2. (Pasien No. 166) atas nama Ny. MD berusia 61 tahun status saat ini Perawatan RS Elizabeth Batam Kota;

3. (Pasien No. 167) atas nama Anak UZ berusia 8 tahun status saat ini Karantina Rumah;

4. (Pasien No. 168) atas nama Nn. SH berusia 19 tahun status saat ini Karantina Rumah Sakit Khusus COVID-19 Galang;

5. (Pasien No. 169) atas nama Anak KL berusia 4 tahun status saat ini Perawatan RSUD Embung Fatimah;

6. (Pasien No. 170) atas nama Ny. ZE berusia 44 tahun status saat ini Perawatan RS Elizabeth Batam Kota;

7. (Pasien No. 171) atas nama Nn. DP berusia 21 tahun status saat ini Karantina Rumah Sakit Khusus COVID-19 Galang;

8. (Pasien No. 172) atas nama Ny. SP berusia 45 tahun status saat ini Karantina Rumah Sakit Khusus COVID-19 Galang;

9. (Pasien No. 173) atas nama Tn. MR berusia 33 tahun status saat ini Karantina Rumah Sakit Khusus COVID-19 Galang;

10. (Pasien No. 174) atas nama Ny. NE berusia 43 tahun status saat ini Karantina Rumah Sakit Khusus COVID-19 Galang;

11. (Pasien No. 175) atas nama Tn. DA berusia 29 tahun status saat ini Karantina Rumah Sakit Khusus COVID-19 Galang;

12. (Pasien No. 176) atas nama Nn. PN berusia 13 tahun status saat ini Perawatan RS Elizabeth Batam Kota.

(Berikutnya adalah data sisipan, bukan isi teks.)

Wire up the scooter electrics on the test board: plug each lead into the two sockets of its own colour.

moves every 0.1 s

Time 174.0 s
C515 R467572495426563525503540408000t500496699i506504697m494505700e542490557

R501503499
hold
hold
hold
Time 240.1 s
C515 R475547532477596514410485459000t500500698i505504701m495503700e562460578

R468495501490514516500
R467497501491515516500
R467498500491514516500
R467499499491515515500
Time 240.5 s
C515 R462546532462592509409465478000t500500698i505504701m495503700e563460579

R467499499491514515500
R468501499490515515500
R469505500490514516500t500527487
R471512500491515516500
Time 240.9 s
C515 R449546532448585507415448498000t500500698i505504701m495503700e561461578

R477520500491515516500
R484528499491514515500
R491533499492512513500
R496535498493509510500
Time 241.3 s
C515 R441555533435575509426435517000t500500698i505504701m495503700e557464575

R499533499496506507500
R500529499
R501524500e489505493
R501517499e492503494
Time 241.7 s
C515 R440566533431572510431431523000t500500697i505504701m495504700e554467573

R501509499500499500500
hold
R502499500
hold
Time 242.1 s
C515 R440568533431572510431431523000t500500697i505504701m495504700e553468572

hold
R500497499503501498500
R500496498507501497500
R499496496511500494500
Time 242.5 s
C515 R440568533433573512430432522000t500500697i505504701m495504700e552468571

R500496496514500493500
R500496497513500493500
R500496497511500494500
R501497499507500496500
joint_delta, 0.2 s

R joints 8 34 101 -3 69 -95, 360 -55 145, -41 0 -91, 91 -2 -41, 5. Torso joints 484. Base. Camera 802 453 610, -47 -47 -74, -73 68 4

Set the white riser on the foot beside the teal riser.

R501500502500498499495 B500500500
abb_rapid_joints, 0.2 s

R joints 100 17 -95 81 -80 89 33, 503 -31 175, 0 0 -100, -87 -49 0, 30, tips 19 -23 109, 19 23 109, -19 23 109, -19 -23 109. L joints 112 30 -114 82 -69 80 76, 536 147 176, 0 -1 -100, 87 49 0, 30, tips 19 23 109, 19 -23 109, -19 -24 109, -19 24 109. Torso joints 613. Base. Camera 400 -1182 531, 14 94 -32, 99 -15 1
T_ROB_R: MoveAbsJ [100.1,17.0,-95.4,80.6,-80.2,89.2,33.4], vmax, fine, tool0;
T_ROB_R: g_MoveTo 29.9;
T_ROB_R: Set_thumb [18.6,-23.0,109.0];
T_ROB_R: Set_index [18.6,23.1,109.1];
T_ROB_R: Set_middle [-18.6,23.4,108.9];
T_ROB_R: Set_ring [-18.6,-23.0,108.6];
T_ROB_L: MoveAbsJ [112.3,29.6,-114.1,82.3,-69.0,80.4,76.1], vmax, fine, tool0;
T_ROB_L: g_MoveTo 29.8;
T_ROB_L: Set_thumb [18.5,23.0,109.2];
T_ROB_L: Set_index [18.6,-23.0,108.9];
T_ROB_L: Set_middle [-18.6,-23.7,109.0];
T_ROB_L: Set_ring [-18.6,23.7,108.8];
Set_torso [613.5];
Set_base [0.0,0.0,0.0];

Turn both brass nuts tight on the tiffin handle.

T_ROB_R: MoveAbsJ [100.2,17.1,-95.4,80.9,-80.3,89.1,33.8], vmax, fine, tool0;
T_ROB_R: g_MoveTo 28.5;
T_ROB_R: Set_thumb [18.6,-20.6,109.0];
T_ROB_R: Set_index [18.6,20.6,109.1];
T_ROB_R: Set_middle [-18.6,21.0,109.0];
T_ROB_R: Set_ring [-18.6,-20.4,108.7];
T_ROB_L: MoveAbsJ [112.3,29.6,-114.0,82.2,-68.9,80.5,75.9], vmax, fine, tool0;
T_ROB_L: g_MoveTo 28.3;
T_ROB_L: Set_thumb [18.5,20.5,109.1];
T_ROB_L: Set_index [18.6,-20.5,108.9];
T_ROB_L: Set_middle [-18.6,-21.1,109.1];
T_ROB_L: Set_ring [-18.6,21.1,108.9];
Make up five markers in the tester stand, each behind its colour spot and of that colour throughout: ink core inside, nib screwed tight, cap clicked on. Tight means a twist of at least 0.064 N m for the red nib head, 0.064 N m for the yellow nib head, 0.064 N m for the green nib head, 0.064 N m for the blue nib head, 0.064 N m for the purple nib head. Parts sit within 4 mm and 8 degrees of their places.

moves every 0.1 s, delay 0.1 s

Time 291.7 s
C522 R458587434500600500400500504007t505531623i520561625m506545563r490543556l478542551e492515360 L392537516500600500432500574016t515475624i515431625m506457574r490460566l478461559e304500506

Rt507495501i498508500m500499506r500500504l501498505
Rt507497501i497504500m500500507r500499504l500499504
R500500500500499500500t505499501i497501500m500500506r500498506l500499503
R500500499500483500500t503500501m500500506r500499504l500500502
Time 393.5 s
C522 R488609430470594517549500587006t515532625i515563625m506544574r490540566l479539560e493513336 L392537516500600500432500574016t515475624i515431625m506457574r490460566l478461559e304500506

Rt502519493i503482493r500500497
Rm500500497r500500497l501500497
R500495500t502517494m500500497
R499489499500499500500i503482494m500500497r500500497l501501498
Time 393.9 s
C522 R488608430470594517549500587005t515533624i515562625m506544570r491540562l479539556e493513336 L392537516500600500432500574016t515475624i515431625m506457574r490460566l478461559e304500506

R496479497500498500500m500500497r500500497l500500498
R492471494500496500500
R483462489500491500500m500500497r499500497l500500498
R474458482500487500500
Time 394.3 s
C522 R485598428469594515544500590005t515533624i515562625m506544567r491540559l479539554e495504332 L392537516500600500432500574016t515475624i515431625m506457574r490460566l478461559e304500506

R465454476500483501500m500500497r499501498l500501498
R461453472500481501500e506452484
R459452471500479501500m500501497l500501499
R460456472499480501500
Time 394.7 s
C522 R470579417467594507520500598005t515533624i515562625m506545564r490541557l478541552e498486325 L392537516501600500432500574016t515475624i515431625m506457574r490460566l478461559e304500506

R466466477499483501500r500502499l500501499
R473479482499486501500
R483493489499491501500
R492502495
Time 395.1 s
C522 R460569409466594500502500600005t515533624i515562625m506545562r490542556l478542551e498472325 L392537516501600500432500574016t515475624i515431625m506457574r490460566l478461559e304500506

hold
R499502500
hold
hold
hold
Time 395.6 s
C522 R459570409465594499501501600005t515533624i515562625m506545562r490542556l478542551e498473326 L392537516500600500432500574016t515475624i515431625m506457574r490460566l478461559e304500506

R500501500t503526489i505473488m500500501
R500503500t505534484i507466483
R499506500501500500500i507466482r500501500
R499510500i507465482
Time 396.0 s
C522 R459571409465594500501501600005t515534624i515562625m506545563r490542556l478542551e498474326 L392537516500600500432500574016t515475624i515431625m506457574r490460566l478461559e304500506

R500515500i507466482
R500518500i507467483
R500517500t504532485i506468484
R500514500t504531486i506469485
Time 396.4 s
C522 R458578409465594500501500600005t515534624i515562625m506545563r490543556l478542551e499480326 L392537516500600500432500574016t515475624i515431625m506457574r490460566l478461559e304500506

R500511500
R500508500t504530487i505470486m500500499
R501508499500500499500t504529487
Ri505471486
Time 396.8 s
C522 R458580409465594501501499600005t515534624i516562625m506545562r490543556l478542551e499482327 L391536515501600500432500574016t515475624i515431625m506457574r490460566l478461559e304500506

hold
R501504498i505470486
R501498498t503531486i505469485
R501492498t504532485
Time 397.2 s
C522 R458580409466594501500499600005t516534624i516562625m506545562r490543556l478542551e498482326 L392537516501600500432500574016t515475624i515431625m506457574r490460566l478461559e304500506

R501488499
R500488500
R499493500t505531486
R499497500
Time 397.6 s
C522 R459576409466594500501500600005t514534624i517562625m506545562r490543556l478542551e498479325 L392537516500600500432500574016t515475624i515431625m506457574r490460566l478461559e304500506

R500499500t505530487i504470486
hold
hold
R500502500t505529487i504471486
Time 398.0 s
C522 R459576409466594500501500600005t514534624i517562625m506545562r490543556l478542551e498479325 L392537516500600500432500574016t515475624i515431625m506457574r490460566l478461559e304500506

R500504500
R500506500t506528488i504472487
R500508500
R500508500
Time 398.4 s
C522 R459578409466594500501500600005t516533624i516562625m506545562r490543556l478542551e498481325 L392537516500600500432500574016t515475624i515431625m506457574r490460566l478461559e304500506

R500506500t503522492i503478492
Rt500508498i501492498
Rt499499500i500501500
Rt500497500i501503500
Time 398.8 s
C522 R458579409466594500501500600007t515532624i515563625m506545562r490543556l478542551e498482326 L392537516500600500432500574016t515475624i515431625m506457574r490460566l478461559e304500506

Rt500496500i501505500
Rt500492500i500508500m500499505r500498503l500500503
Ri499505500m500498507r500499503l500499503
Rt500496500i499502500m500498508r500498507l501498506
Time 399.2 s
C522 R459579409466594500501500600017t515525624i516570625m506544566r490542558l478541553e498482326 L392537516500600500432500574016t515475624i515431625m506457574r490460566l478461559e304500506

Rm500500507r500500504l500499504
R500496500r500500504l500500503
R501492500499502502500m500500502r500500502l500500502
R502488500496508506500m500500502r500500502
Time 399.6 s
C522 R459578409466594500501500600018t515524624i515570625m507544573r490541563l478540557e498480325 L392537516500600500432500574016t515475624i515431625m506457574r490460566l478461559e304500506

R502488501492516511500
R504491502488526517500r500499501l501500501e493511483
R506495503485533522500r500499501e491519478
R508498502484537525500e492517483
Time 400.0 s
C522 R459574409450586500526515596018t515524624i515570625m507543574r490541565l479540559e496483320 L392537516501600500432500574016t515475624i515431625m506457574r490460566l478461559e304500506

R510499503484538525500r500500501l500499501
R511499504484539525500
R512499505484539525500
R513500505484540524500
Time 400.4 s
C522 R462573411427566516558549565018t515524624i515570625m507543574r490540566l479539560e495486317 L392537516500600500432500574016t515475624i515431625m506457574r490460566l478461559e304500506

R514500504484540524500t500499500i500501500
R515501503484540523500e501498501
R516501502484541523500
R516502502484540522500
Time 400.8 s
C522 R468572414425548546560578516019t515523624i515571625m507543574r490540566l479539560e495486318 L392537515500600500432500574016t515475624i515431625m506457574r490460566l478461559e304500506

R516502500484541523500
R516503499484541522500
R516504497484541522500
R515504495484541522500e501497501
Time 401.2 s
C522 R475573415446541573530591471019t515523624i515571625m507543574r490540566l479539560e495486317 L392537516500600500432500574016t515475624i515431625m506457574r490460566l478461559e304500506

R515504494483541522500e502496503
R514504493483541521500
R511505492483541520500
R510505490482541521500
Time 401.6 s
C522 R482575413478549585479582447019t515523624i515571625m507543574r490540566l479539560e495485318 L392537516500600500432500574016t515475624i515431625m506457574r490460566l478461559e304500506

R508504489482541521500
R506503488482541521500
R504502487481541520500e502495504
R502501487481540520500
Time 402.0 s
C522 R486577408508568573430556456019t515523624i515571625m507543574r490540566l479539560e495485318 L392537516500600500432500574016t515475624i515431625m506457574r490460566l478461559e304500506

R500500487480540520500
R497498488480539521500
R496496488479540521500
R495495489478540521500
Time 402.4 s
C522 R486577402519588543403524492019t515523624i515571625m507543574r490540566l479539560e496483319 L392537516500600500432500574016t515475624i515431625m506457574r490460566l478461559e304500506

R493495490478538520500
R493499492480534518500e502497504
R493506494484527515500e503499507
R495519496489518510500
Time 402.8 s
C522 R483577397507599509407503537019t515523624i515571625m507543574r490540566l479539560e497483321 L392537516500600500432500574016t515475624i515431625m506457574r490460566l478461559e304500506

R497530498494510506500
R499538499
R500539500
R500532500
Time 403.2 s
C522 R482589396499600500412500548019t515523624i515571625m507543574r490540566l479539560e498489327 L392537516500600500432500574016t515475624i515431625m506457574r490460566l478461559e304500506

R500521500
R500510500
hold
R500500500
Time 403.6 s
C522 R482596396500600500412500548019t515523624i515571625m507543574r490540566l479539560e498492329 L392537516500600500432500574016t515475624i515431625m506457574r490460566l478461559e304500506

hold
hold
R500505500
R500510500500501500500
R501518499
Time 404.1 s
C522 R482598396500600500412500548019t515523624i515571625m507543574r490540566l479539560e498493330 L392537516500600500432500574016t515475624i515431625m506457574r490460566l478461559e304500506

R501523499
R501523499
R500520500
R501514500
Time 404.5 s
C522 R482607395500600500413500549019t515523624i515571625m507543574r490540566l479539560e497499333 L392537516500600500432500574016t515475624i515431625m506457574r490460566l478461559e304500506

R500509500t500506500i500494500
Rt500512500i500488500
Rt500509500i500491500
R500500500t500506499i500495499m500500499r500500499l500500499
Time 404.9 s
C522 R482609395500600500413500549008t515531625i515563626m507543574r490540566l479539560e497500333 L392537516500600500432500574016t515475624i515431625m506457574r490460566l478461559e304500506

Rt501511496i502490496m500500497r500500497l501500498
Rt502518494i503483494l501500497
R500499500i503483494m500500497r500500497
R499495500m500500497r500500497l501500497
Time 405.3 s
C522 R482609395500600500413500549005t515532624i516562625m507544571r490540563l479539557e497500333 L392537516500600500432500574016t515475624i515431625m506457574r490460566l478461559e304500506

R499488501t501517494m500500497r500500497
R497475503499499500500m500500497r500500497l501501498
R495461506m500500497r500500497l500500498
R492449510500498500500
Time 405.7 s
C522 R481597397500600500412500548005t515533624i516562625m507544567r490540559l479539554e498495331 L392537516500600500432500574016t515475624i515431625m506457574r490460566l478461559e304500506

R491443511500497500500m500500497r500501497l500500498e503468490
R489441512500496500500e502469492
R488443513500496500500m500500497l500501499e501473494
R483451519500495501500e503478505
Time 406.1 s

Atas penambahan tersebut, pasien positif di Provinsi Kepri menjadi 207, dengan rincian dari klaster Kepri 176, klaster KM Kelud di Galang 29 dan klaster Kapal Sabuk Nusantara 2 orang.

Isdianti juga menyampaikan, saat ini Indonesia sedang dihadapkan pada satu bencana pandemi Covid-19. Menghadapi wabah Covid-19, membutuhkan kebersamaan serta persatuan dan kesatuan bangsa sehingga tidak terpecah belah dalam menyikapi upaya penanganan virus ini.

Konsep Gotong Royong yang merupakan salah satu intisari nilai Pancasila dapat dijadikan role model baik bagi pemerintah maupun masyarakat dalam menghadapi Covid-19, melalui penguatan pelaksanaan nilai-nilai Pancasila diharapkan mampu mempercepat penanggulangannya.

Mewakili Pemerintah Provinsi Kepulauan Riau ia mengucapkan “Selamat
Hari Pancasila 1 Juni 2020“ memupuk kerukunan dapat dimulai dari lingkungan terdekat, cinta keluarga, cinta sesama, dalam interaksi sosial bawa selalu semangat Pancasila.

“Marilah kita semua bersama, bersatu, sama kan langkah bergotong-royong serta tolong menolong antar sesama dalam menghadapi
penyebaran Covid-19,” imbuhnya.(bl)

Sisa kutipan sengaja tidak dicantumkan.